Most nights, Lopez doesn’t get home from the hospital until 11 p.m. She updates friends and family on Sarah’s conditions every night via her Facebook page. A GoFundMe has raised more than $20,000 so far, and on Monday Lopez is meeting with her attorney to arrange a trust fund for Sarah’s future medical costs.

Sarah is going to need more surgeries in future, including plastic surgery — “If you see it, you would understand,” said her mother — which her insurance doesn’t cover.

Lopez also separated from her husband, after three years of marriage, in the last week.

“My husband and I split over all the stress of this situation,” she said. Having both Sarah’s father and her husband around at the same time took its toll.

“I need to give my daughter all my time. I can’t deal with that right now,” she said. “Maybe I do love him, but I love my daughter more.”

Lopez is trying to be proactive about making sure she and her daughters are OK, even though she knows they won’t be for a while.

“I feel like my mouth is dry the whole time,” said Lopez.

She’s scheduled counseling sessions for herself, Suzannah, and Sarah. The family is religious, she said: “Our faith in God is the only thing that kept us strong. The lord is our strength and we’re leaning on him.”

But the fear during those three hours when she didn’t know if Sarah was alive still haunts her.
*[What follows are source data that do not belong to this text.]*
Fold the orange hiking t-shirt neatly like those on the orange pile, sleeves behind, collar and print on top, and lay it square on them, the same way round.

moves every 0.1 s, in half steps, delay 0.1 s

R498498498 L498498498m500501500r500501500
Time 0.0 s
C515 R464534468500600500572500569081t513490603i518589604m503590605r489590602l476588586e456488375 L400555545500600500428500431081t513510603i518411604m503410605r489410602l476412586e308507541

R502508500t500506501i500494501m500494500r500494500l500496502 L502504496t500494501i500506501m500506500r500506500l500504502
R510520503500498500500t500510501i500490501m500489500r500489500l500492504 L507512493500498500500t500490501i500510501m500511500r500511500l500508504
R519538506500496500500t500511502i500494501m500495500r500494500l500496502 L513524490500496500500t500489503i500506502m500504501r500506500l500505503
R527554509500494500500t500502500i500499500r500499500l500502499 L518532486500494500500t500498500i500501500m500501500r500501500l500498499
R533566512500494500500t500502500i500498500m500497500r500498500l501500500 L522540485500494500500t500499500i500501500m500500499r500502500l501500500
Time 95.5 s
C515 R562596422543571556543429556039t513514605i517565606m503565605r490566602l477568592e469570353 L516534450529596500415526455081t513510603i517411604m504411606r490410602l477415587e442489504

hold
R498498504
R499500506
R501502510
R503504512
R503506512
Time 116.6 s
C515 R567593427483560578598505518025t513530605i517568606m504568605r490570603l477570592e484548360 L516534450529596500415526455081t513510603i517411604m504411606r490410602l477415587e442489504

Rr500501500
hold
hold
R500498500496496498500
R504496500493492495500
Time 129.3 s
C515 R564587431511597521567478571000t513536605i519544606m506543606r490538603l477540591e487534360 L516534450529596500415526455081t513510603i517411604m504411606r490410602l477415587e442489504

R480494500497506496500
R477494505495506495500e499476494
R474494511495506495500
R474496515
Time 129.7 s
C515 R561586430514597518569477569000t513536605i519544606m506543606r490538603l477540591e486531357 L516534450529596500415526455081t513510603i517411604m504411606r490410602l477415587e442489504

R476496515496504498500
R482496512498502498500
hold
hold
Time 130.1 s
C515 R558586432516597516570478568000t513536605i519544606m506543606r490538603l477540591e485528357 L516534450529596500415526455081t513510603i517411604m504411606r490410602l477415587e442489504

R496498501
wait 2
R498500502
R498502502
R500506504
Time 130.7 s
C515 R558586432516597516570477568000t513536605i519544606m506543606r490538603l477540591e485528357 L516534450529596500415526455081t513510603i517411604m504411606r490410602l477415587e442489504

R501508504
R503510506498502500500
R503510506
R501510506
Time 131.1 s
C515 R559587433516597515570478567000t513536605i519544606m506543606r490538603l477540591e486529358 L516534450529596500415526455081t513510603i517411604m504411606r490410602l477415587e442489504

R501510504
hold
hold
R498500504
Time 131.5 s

On Tuesday, Santa Fe High School reopened for students. Police and media swarmed the town again. Lopez was brushing her teeth, getting ready to take Suzannah to school, when she heard helicopters again above the house.

“It was bringing back memories of when I was in front of the school and could hear the helicopters landing and going and my daughter was in one of them. But I didn’t know. Now I know she was in one of them and she was awake and told them her name and everything,” Lopez said.

She understands that the authorities were busy but wishes desperately that they had alerted her sooner.

“I could have been at the hospital the whole time,” said Lopez. “I just didn’t know. I couldn’t do anything.”